There have been very few year-round studies of ice-covered fjords, particularly in locations where fast ice prevails everywhere. Vagabond’s sojourn in South Cape Fjord is providing an opportunity to watch a fjord carefully through the winter, to observe how its structure changes and possibly to understand what makes it tick. There are already some interesting questions. Why was the fjord so rich in marine life (narwhal, harp seal, sea birds) last August? Why is its ice cover now so much thinner than that in nearby waters? Is the near-surface water truly often above freezing temperature? If so, what is driving warmer water towards the surface? Could the same process explain why ice here breaks up 2-4 weeks earlier than in adjacent Jones Sound? Could the same process bring up nutrients so as to make South Cape Fjord a great place for marine life?

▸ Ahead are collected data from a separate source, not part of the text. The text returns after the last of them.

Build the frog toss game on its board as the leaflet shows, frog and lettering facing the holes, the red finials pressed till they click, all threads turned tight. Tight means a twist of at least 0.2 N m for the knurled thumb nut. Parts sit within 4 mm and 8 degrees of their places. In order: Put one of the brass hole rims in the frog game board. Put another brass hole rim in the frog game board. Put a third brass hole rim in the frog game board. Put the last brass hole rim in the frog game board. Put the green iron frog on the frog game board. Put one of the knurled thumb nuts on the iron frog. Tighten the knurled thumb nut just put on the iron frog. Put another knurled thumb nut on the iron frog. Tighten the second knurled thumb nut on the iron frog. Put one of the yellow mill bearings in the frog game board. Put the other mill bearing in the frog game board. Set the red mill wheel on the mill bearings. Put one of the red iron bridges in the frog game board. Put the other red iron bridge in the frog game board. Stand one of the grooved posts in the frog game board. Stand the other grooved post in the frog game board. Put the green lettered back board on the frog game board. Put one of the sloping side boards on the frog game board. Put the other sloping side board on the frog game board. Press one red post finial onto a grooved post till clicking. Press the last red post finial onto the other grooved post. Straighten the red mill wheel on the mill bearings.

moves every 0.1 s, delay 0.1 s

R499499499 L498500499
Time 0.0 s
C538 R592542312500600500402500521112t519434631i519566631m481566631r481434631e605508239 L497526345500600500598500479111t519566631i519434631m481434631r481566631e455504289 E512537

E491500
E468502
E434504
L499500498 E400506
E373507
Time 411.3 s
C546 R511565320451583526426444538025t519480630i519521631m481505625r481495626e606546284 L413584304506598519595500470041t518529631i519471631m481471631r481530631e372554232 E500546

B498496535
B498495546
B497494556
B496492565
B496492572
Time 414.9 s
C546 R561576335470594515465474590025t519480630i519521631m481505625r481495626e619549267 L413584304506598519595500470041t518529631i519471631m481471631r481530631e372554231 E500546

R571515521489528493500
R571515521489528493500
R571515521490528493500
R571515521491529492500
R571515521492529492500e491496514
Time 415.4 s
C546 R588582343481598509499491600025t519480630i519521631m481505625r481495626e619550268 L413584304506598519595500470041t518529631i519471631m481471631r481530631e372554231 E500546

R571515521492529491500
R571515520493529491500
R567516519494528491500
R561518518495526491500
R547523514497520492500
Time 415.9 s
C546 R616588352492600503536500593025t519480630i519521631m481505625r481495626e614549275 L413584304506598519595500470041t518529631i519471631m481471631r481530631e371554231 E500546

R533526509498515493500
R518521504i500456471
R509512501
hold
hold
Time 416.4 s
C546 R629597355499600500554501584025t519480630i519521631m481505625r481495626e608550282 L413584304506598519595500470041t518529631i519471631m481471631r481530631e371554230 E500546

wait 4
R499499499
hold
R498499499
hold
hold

An understanding of the physical oceanography of ice-covered fjords also has more general value. Fjords attract humans because they offer good shelter to ships (like Vagabond), and often have level ground for habitation at the upper end. Human waste that ends up in fjords – garbage, sewage, mine tailings for example – ideally remains isolated within the dense bottom water that is trapped behind the sill. However, water contaminated by such waste may possibly be remobilized via deep-water renewal or in ice-covered fjords by winter-time mixing. If remobilized, it could spread elsewhere with undesirable consequences. By contributing to the understanding of Arctic fjords, our study at South Cape promotes the stewardship of a pristine marine environment, soon to be under pressure from resource development and change.